This post will be Pennsylvania-leaning, since I got a lot of this from a little investigation into PA art I did a while back. There’s an art school in Philadelphia, that’s what a lot of this comes from. Each piece of art comes with a small bit of commentary by me. That can be ignored, that is mostly for me to get some experience writing
Appalachian Landscape with Figure Carrying a Scythe by George Hetzel, 1875 (excuse the line at the bottom)
I have seen this exact kind of landscape many times in life, in Cub Scouts and Boy Scouts. I have waged pretend wars in forests like these. Innumerable gun-shaped sticks were found in these battlefields. I have a love for the variety of the landscape. The roots and the rocks form stairs, the leaves and dirt and sticks a carpet, the trees walls and archways. The trees tilt left and right in their yearning for sunlight to metabolize, as can be seen in the center of the painting, forming one of those “archways”. The topographic maps are not boring. Parts are steep, some are less steep. You can see this in the painting, you have at least 3 or 4 different heights, and those aren’t even too far away. Traversing this land is really an adventure. And we see in the distance, the adventurer, presumably a farmer, hinting at an area of flatness obscured by the landscape.
First Fruits by John Valentine Haidt, circa. 1760.
I don’t like this painting. Aside from its poor preservation, it seems proto-shitlib. Something about it. I guess I put it here for that reason, and for its historical importance. I don’t think I need to explain the meaning here. This painting is displayed at the Moravian settlement/college in Bethlehem, PA, which I’ve been to. Moravians are descended from Jan Hus, but aren’t really the same thing, confessional Hussites just became Lutheran, while Moravians were heavily influenced by Pietism and Count Zinzendorf. They have done much missionary work, but I fear the church at home has all decayed into what most mainline churches have, with maybe less extremity, as the missionary work still continues. Zinzendorf actually permitted female pastors, but this was done away with after his death, so they frame it as going back to his vision. Moravian seem to be like a more Christian version of Quakers in their attitudes. We’ll get to Quakers at some point in this series.
The Bagpipe Lesson by Henry Ossawa Tanner, 1893
This painting was my profile picture here on Substack at the start. I chose it because it depicts a culture that forms part of my own lineage. Well, I THOUGHT it did, but no, it’s Breton. My ancestors didn’t even play bagpipes! It’s still a good painting
Destruction of Sodom and Gomorrah by Henry Ossawa Tanner, 1929-30
Sodom and Gomorrah, 1920
These paintings are years apart from one another, but are basically variations of one another.
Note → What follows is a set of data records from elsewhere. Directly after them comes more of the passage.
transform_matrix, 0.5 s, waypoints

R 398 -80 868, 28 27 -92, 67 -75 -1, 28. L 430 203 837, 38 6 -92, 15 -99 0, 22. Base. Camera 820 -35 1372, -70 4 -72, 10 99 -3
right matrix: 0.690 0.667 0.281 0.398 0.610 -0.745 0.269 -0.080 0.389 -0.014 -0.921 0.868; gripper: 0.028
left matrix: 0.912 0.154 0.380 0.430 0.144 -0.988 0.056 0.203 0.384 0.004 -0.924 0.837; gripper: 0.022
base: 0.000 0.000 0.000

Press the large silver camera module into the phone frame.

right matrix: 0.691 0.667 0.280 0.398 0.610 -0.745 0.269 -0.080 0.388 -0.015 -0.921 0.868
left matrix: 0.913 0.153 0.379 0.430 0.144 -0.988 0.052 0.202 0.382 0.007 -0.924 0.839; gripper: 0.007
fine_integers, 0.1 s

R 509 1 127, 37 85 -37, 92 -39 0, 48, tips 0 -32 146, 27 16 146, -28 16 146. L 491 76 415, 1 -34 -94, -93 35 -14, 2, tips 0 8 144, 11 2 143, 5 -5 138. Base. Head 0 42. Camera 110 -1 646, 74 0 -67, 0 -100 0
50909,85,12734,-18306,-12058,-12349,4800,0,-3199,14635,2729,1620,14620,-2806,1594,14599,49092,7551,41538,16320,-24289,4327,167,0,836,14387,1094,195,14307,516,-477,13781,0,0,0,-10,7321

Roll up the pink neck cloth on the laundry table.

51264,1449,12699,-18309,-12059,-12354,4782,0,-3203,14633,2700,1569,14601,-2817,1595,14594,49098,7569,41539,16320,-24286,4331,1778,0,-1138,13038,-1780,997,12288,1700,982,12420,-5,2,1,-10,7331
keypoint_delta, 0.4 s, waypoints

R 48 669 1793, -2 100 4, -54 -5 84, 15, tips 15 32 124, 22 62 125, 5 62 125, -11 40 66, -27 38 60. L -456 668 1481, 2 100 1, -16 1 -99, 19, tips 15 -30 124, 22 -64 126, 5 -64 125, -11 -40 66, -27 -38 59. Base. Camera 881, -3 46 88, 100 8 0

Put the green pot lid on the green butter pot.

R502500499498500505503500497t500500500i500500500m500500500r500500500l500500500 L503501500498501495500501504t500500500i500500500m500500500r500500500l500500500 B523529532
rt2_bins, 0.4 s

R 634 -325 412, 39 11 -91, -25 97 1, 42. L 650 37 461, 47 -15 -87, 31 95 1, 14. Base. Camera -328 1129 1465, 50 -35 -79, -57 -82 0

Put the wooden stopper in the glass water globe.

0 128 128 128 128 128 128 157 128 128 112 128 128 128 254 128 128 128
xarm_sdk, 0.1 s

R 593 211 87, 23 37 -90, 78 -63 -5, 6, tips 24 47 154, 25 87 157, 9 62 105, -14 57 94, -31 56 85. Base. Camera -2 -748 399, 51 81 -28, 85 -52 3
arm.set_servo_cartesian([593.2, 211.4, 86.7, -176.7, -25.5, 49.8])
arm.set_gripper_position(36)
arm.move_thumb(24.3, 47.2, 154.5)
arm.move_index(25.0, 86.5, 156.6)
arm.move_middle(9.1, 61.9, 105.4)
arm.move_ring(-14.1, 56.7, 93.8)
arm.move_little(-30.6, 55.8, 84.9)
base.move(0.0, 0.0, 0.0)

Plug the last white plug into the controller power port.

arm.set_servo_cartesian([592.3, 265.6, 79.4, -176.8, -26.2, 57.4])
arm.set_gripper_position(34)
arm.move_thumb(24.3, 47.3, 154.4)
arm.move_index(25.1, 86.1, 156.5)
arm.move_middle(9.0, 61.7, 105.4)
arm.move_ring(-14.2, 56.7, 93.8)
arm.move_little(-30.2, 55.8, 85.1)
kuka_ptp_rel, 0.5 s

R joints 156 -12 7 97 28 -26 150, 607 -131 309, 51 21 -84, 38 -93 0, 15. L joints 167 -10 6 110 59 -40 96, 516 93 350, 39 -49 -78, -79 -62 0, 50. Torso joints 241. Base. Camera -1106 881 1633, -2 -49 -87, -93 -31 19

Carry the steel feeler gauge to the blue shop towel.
The first being a wider landscape, while the second is smaller, with Lot’s family more prominent and a divine/angel figure behind them as they flee from the destroyed cities. Both show the smoke plumes dissipating into the blue air. I find both to be striking images, which is why I made the more square one the icon for this page from the very start.
Sir Charles Coote, 1st Baronet of Castle Cuffe by Cornelis Janssens van Ceulen, ca. 1630
This painting is not American at all. It depicts Sir Charles Coote, who is most known for massacring Irish Catholics, notably Friar Peter O’Higgins, who was later beatified by Catholics, and actually saved Protestant lives during previous bouts of sectarian violence. He also might be my 12th great-grandfather (there’s one link that I’ve begun to call into question). And I think that’s kind of neat. So I made it my new profile picture. This isn’t an endorsement of his actions, except maybe in a jokey way. I figured that I should have some European pieces in the American Gallery, as America is a product of Europe. In the future, I will keep it to just one per article, but I figured I should start by covering all the paintings I’ve used on here previously, and with most of Henry Ossawa Tanner’s paintings being made in Paris, there isn’t as much American-made art in this installment, but I’ll allow it just this once.